Tout n'est pas parfait évidemment, mais chapeau bas au coach qui a été pas mal remué, et qui semblait avoir perdu de vue ce qu'il voulait proposer. Quelques victoires sans la manière n'auraient clairement pas restauré ma confiance en lui, mais la métamorphose de son jeu depuis quelques semaines donne vraiment de l'espoir pour la suite. Espérons que cette seconde année mouvementée lui aura permis de tirer de précieuses leçons pour le reste de sa carrière, notamment dans la gestion des cadres (je digère toujours assez mal la situation de VLG), et dans la capacité à créer une harmonie au sein du vestiaire.
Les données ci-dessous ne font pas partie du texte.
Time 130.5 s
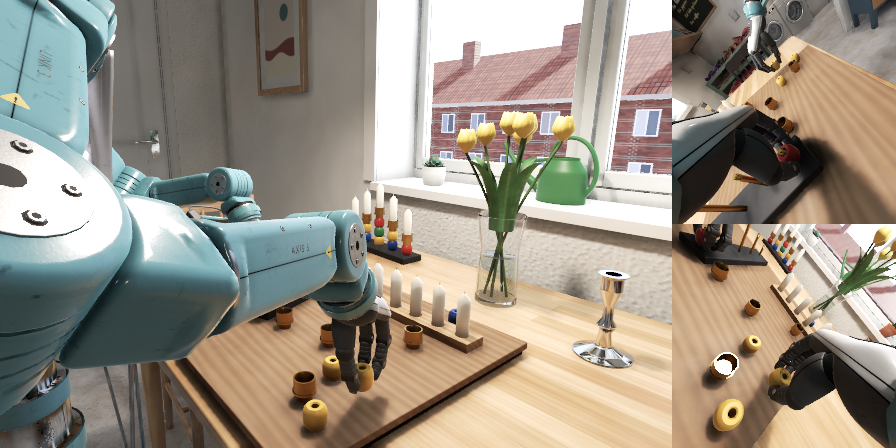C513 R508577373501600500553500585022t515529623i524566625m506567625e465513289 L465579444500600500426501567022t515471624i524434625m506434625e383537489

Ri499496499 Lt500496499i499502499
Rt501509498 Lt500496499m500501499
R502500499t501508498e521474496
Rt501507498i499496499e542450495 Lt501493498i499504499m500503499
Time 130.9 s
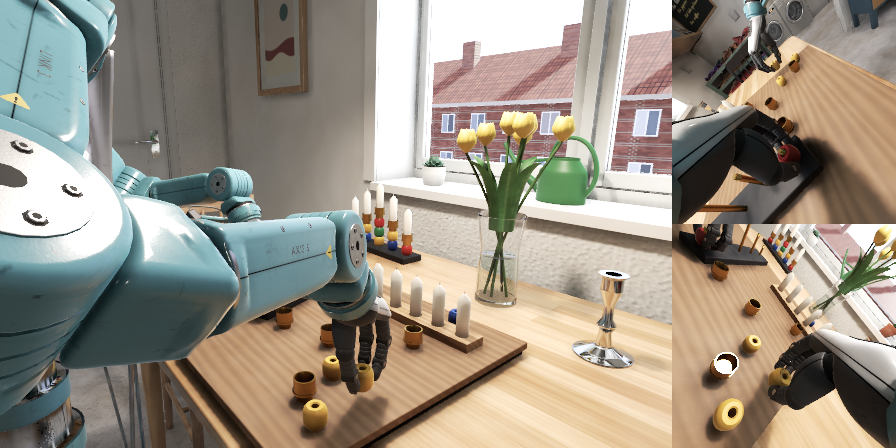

Deuxième point sur lequel je trouve intéressant de revenir : le niveau des joueurs. On a beaucoup parlé du départ de Faivre dans un débat autour du niveau intrinsèque (potentiel, disons) et du niveau affiché réellement dans l'équipe. L'idée est de savoir si on s'affaiblit en se privant de joueurs très talentueux sur le papier, pour privilégier des joueurs sans doute moins forts, mais qui forment un collectif plus homogène.
Je suis content de constater qu'un collectif mieux structuré semble l'emporter sur un ensemble d'individualités. Sans Faivre, Makengo, B. Mendy et Bakayoko titulaires, on arrive à voir du football, du jeu au sol, une véritable construction depuis la ligne arrière, jusqu'à réussir à toucher nos attaquants. Evidemment, on voit aussi les limites de ce système (on a parfois du mal sur certaines phases de relance, on a manqué beaucoup de passes hier, et on sent moins les joueurs capables de faire différences individuellement quand l'équipe est bloquée), et je suis sûr qu'un Faivre mieux encadré par des directives plus claires aurait pu s'éclater dans le football qu'on produit depuis trois semaines. Mais cela supposait pas mal d'efforts. Aujourd'hui, on voit des joueurs plus proches les uns des autres, et ça aide chacun à mieux jouer son jeu.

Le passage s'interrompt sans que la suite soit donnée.